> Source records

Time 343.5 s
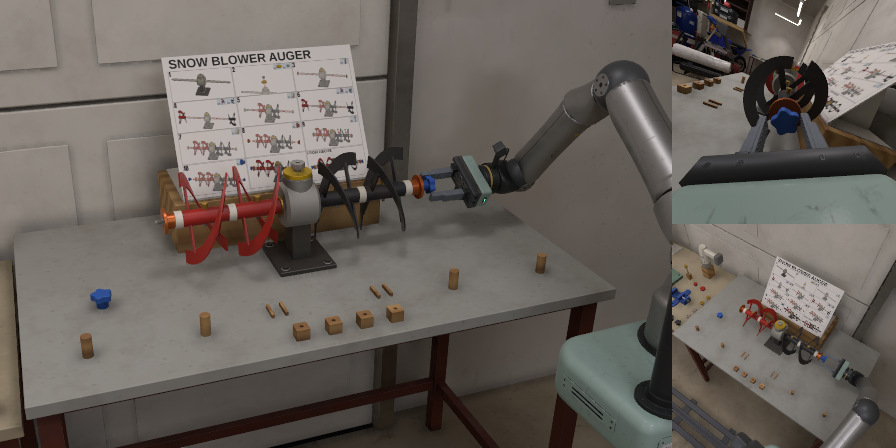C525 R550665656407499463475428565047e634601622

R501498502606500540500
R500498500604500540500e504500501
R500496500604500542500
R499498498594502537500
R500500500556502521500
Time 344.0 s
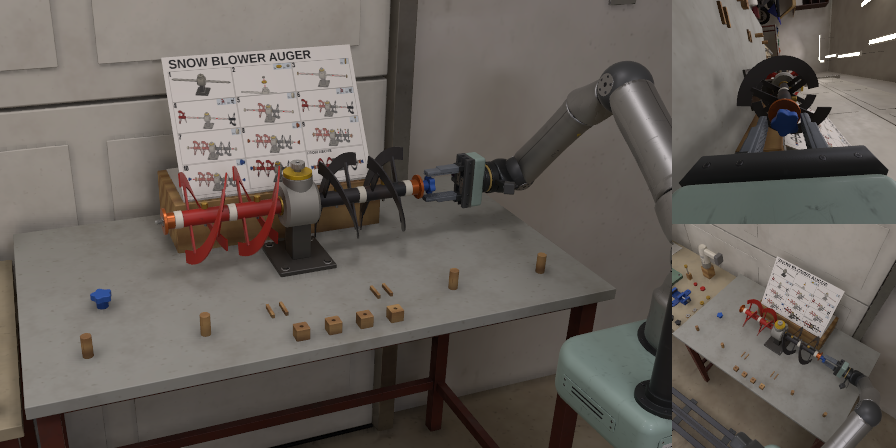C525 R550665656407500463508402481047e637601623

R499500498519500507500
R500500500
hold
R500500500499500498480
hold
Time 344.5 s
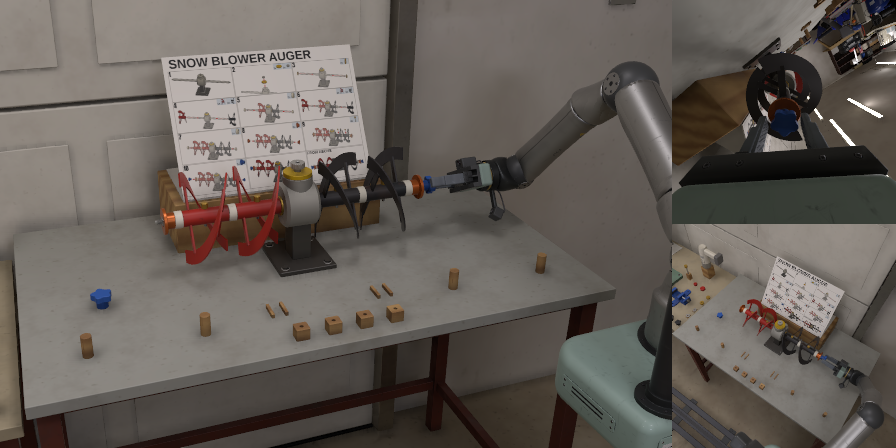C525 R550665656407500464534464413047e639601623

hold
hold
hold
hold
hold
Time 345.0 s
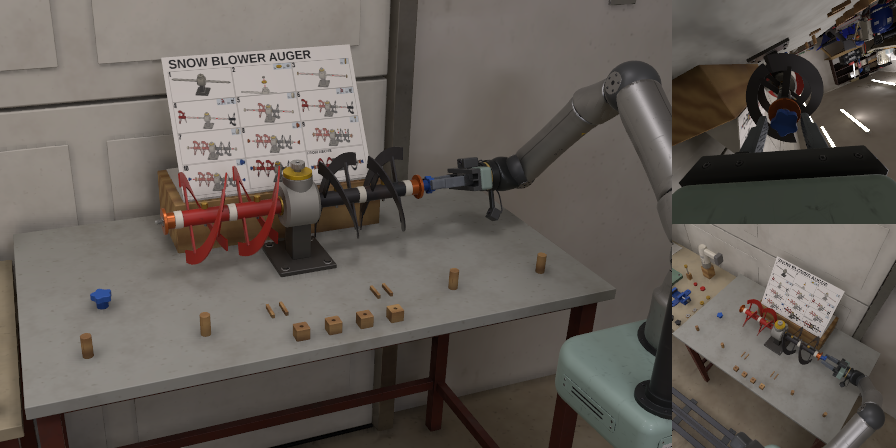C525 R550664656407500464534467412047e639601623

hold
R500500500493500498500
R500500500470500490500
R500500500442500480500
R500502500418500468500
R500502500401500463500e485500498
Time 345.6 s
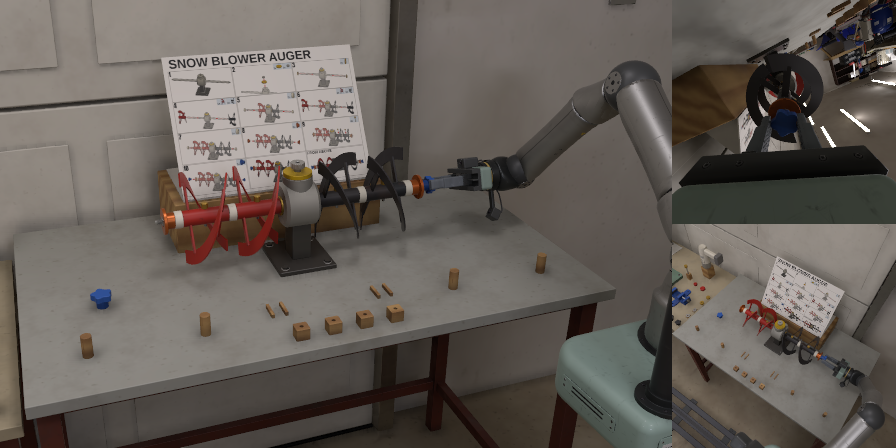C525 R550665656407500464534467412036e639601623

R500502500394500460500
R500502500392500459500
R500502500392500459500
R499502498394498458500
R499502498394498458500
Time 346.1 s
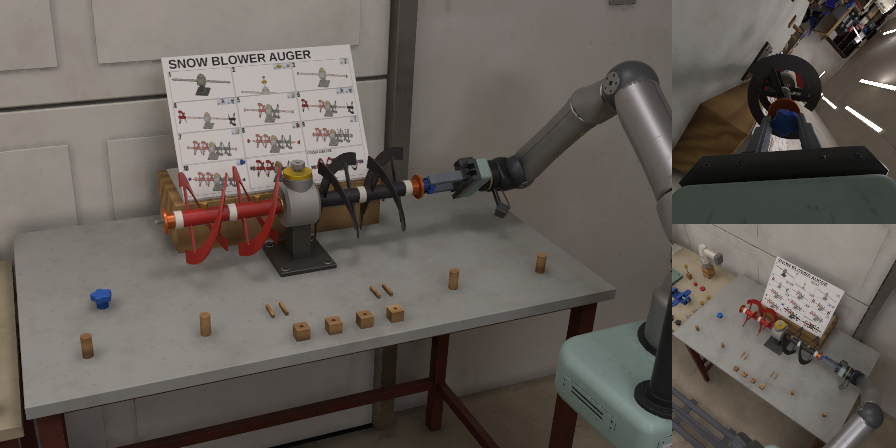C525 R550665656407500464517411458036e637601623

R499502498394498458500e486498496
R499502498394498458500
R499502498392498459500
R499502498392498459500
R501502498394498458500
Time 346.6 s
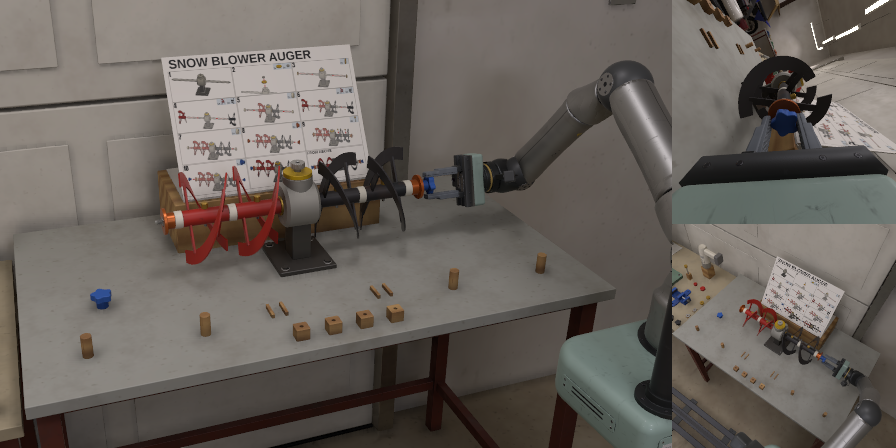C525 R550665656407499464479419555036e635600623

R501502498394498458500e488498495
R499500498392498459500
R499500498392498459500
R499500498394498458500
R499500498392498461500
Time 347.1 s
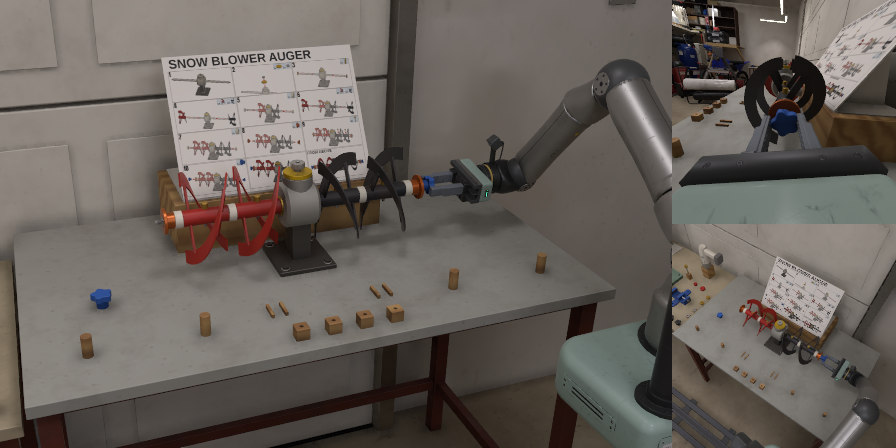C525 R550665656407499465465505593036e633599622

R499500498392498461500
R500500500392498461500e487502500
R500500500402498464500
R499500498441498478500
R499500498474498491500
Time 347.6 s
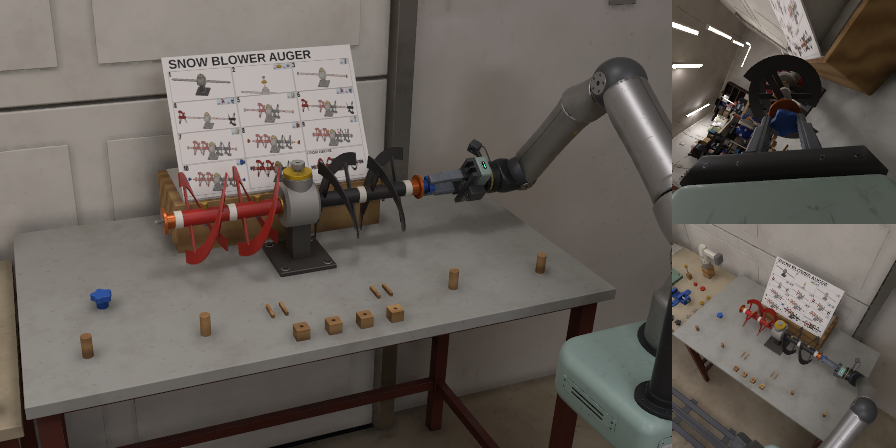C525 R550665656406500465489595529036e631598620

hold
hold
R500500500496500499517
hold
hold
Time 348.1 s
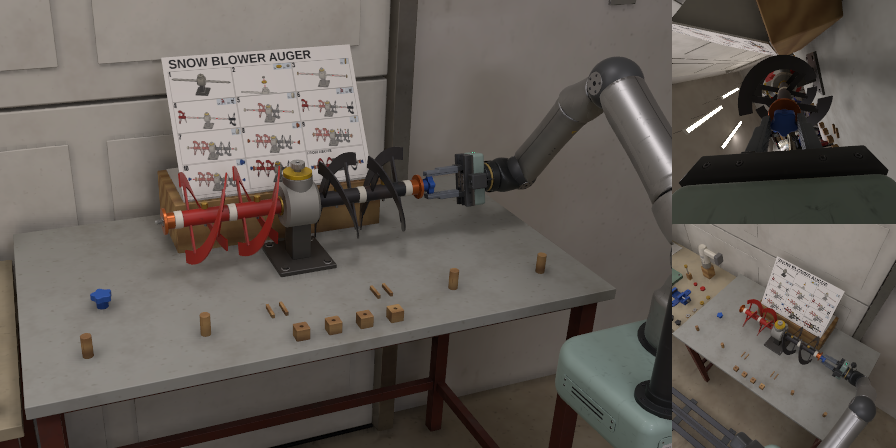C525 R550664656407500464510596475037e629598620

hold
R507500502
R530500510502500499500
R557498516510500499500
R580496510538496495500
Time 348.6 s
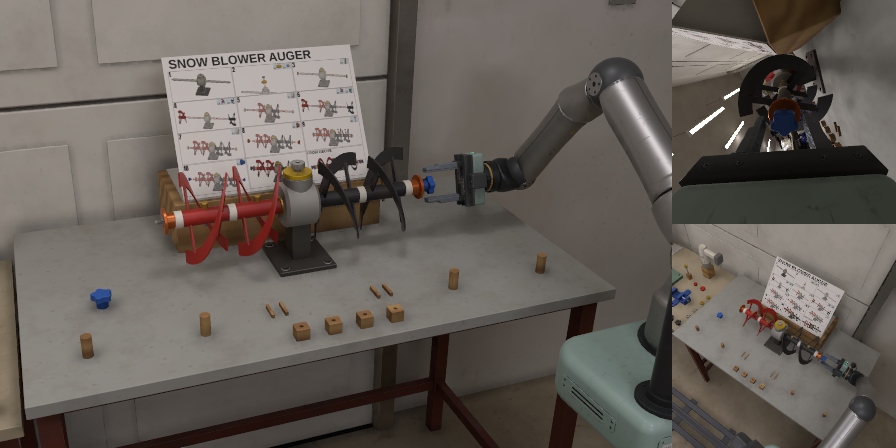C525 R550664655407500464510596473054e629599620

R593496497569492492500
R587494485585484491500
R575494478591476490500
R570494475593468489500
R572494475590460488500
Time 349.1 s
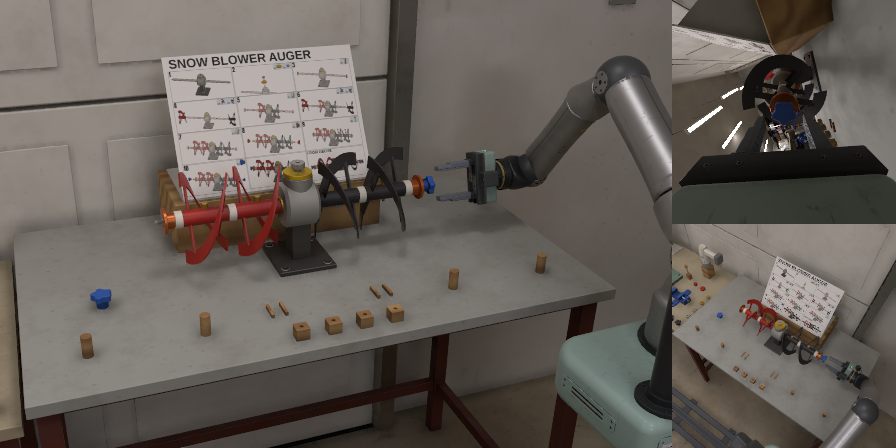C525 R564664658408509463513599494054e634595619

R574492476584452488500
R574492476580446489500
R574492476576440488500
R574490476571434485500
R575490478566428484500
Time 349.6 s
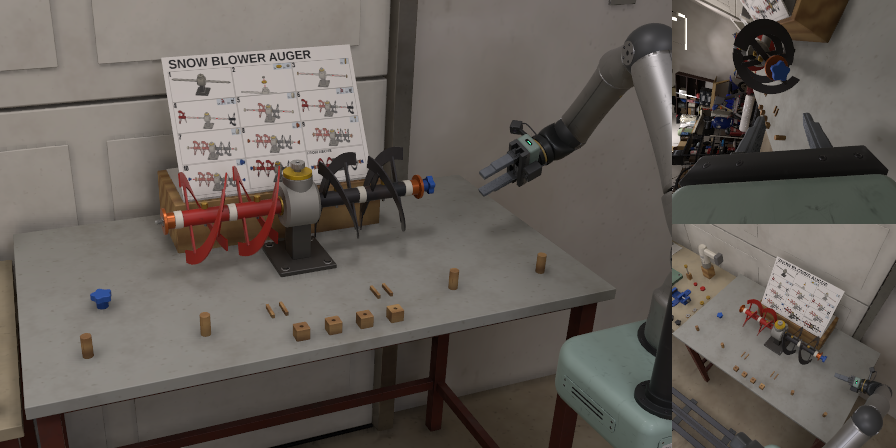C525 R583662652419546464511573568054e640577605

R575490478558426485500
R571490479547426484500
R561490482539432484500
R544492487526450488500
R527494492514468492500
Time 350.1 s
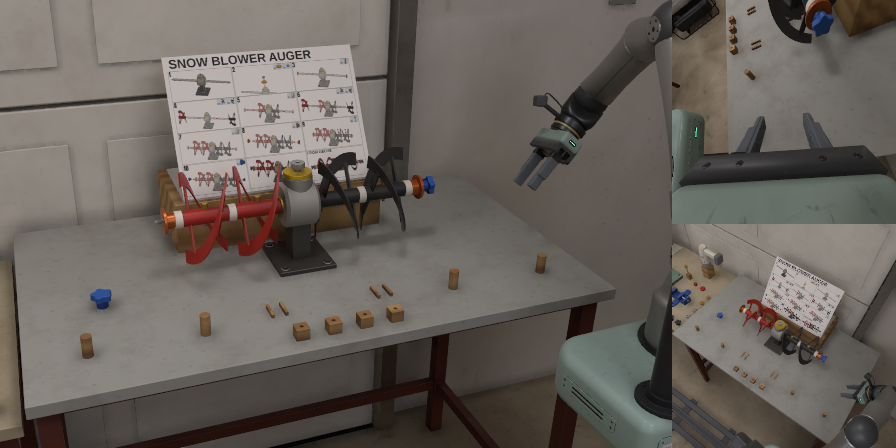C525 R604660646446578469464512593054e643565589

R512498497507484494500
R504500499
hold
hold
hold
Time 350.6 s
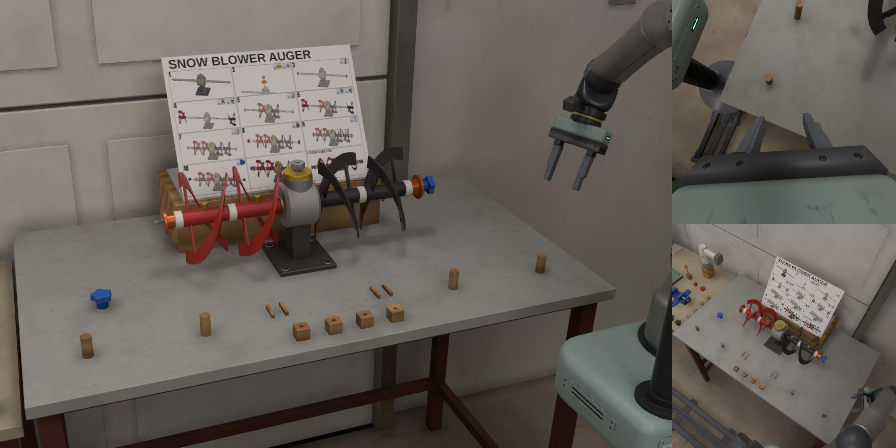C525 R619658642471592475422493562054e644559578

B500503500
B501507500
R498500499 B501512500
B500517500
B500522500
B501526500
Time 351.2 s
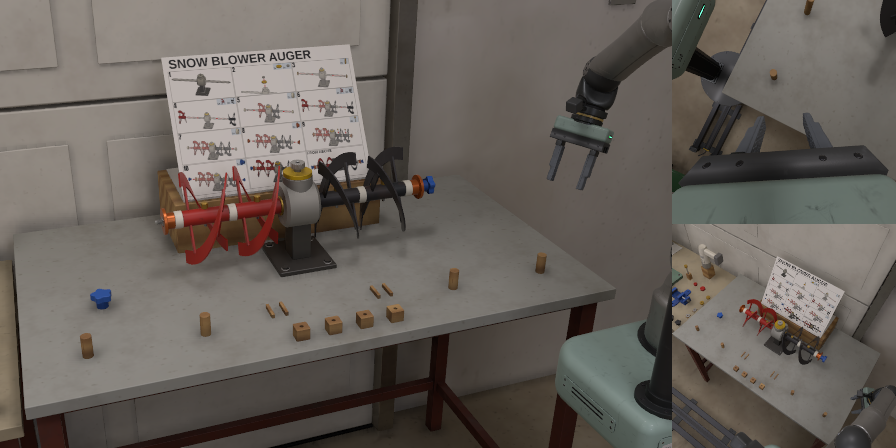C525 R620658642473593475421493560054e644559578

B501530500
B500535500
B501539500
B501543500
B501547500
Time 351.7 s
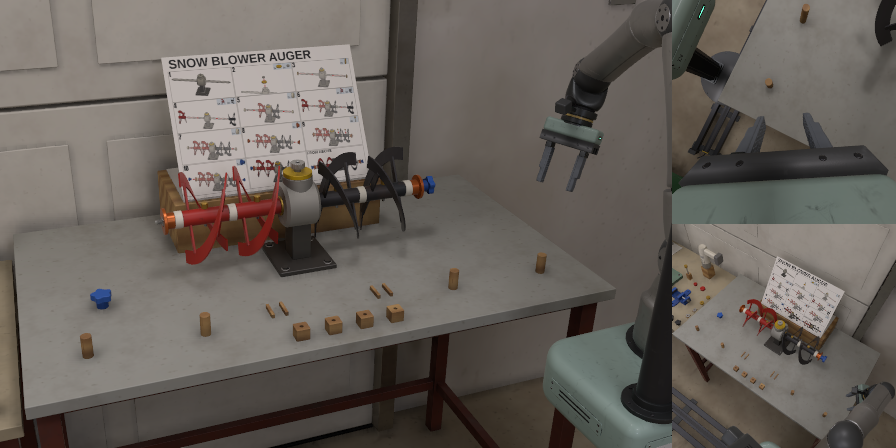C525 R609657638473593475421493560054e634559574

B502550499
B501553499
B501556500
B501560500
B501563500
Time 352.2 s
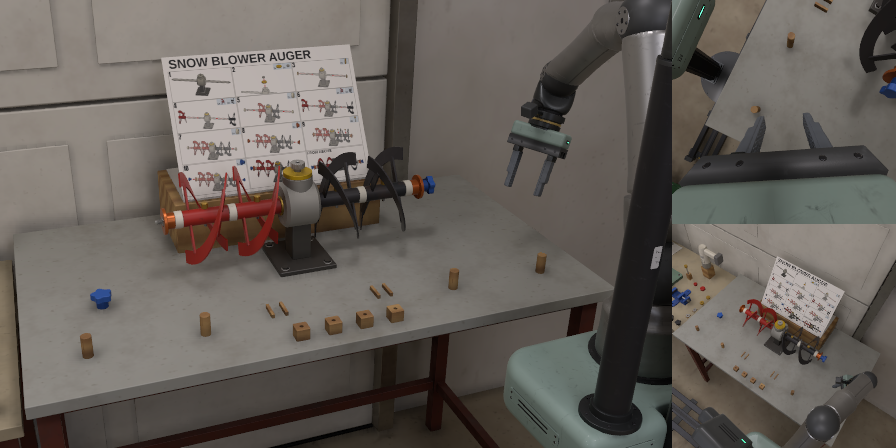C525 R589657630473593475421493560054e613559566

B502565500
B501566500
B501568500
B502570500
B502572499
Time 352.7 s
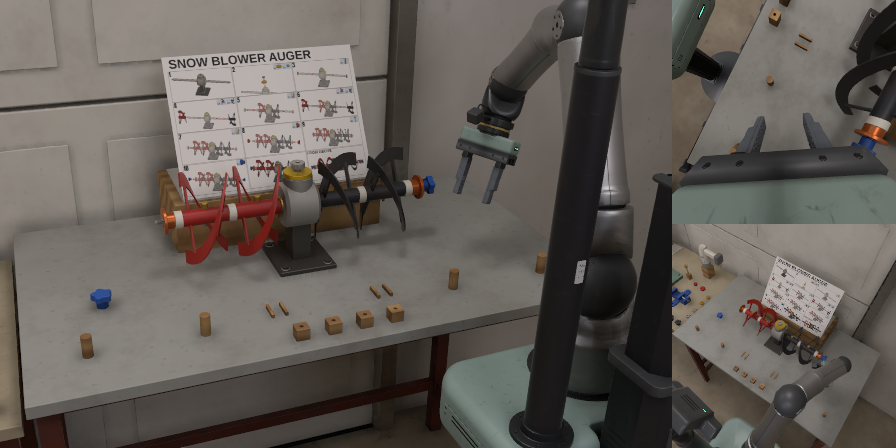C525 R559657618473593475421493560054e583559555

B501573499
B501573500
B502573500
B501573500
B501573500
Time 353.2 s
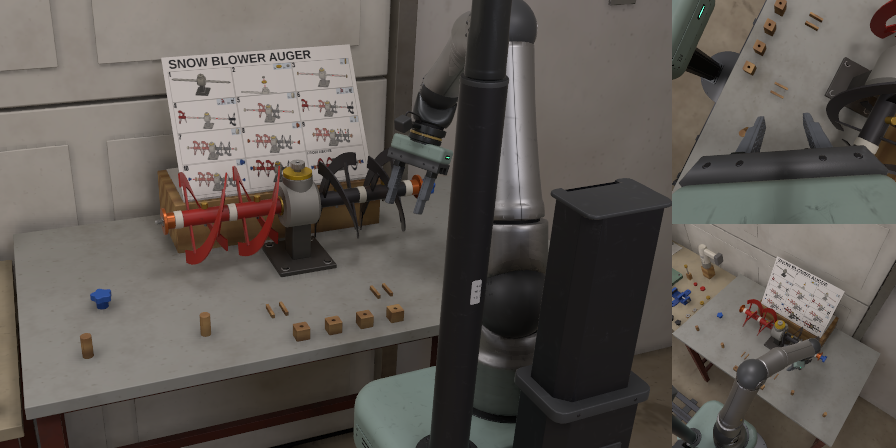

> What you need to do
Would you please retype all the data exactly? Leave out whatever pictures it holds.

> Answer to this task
Time 343.5 s
C525 R550665656407499463475428565047e634601622

R501498502606500540500
R500498500604500540500e504500501
R500496500604500542500
R499498498594502537500
R500500500556502521500
Time 344.0 s
C525 R550665656407500463508402481047e637601623

R499500498519500507500
R500500500
hold
R500500500499500498480
hold
Time 344.5 s
C525 R550665656407500464534464413047e639601623

hold
hold
hold
hold
hold
Time 345.0 s
C525 R550664656407500464534467412047e639601623

hold
R500500500493500498500
R500500500470500490500
R500500500442500480500
R500502500418500468500
R500502500401500463500e485500498
Time 345.6 s
C525 R550665656407500464534467412036e639601623

R500502500394500460500
R500502500392500459500
R500502500392500459500
R499502498394498458500
R499502498394498458500
Time 346.1 s
C525 R550665656407500464517411458036e637601623

R499502498394498458500e486498496
R499502498394498458500
R499502498392498459500
R499502498392498459500
R501502498394498458500
Time 346.6 s
C525 R550665656407499464479419555036e635600623

R501502498394498458500e488498495
R499500498392498459500
R499500498392498459500
R499500498394498458500
R499500498392498461500
Time 347.1 s
C525 R550665656407499465465505593036e633599622

R499500498392498461500
R500500500392498461500e487502500
R500500500402498464500
R499500498441498478500
R499500498474498491500
Time 347.6 s
C525 R550665656406500465489595529036e631598620

hold
hold
R500500500496500499517
hold
hold
Time 348.1 s
C525 R550664656407500464510596475037e629598620

hold
R507500502
R530500510502500499500
R557498516510500499500
R580496510538496495500
Time 348.6 s
C525 R550664655407500464510596473054e629599620

R593496497569492492500
R587494485585484491500
R575494478591476490500
R570494475593468489500
R572494475590460488500
Time 349.1 s
C525 R564664658408509463513599494054e634595619

R574492476584452488500
R574492476580446489500
R574492476576440488500
R574490476571434485500
R575490478566428484500
Time 349.6 s
C525 R583662652419546464511573568054e640577605

R575490478558426485500
R571490479547426484500
R561490482539432484500
R544492487526450488500
R527494492514468492500
Time 350.1 s
C525 R604660646446578469464512593054e643565589

R512498497507484494500
R504500499
hold
hold
hold
Time 350.6 s
C525 R619658642471592475422493562054e644559578

B500503500
B501507500
R498500499 B501512500
B500517500
B500522500
B501526500
Time 351.2 s
C525 R620658642473593475421493560054e644559578

B501530500
B500535500
B501539500
B501543500
B501547500
Time 351.7 s
C525 R609657638473593475421493560054e634559574

B502550499
B501553499
B501556500
B501560500
B501563500
Time 352.2 s
C525 R589657630473593475421493560054e613559566

B502565500
B501566500
B501568500
B502570500
B502572499
Time 352.7 s
C525 R559657618473593475421493560054e583559555

B501573499
B501573500
B502573500
B501573500
B501573500
Time 353.2 s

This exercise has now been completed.